- Born: March 11, 1968 (age 58) Xanthi, Greece
- Education: School of Pharmacy of Gazi University
- Occupations: Politician, pharmacist
- Political party: Coalition of the Radical Left (SYRIZA)

= Chousein Zeimpek =

Greek politician, pharmacist

Chousein Chasan Zeimpek (Χουσεΐν Χασάν Ζεϊμπέκ, Hüseyin Zeybek; born on March 11, 1968, in Xanthi) is a Greek politician from the Muslim minority of Western Thrace in northeastern Greece.

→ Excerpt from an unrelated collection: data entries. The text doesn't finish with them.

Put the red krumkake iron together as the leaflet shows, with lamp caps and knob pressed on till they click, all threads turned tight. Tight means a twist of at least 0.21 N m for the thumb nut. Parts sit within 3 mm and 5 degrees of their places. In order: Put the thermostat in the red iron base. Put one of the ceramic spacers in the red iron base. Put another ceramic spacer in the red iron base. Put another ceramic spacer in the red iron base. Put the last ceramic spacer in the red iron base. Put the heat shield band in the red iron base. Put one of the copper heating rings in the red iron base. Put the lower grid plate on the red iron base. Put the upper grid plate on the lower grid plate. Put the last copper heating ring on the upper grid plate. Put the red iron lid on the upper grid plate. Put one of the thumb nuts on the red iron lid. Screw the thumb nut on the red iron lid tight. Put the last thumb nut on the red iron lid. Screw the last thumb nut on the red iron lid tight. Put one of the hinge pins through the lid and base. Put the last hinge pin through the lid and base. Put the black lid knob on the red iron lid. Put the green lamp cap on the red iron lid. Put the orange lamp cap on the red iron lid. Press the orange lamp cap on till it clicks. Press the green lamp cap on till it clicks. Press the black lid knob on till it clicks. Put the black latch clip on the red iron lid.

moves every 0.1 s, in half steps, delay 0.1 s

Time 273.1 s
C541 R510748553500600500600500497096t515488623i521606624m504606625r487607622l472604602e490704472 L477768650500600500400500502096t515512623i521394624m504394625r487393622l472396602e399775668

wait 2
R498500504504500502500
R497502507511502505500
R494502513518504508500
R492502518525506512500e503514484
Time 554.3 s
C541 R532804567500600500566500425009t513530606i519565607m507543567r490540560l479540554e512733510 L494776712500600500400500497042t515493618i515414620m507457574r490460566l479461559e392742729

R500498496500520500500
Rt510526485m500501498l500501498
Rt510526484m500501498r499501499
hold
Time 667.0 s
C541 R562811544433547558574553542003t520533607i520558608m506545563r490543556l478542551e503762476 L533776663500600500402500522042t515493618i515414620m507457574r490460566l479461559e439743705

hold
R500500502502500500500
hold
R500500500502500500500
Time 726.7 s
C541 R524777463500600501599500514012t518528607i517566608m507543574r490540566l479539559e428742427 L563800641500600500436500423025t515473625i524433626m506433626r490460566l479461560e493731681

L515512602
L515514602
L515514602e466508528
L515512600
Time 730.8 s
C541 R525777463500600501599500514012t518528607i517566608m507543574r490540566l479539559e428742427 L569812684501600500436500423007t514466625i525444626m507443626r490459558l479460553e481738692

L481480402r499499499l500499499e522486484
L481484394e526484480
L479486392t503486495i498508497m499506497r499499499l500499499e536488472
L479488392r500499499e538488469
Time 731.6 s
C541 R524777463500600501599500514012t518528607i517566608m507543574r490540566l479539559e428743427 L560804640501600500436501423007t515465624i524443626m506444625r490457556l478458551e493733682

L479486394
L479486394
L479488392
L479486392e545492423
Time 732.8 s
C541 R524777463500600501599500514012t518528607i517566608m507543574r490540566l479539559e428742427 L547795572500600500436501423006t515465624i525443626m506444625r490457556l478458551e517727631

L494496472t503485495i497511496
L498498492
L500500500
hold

He has been elected to the Greek Parliament for Coalition of the Radical Left (SYRIZA) in May 2012, and was re-elected in June 2012, January and September 2015. He was nominated by SYRIZA in the 2009 parliamentary elections in the Xanthi Prefecture, and was a candidate for the post of deputy regional governor in the local government elections of 2010. He is vice-president of the association of Pharmacists of Xanthi, and has served as president of the school board of the 1st Minority Primary School in Xanthi.

Zeimpek was one of ten SYRIZA MPs who left the party to form New Left in 2023, but departed the new party with seven others in 2026.

Ηe is a graduate of the School of Pharmacy of the Gazi University in Ankara, and since 2003 he works as a pharmacist in Xanthi.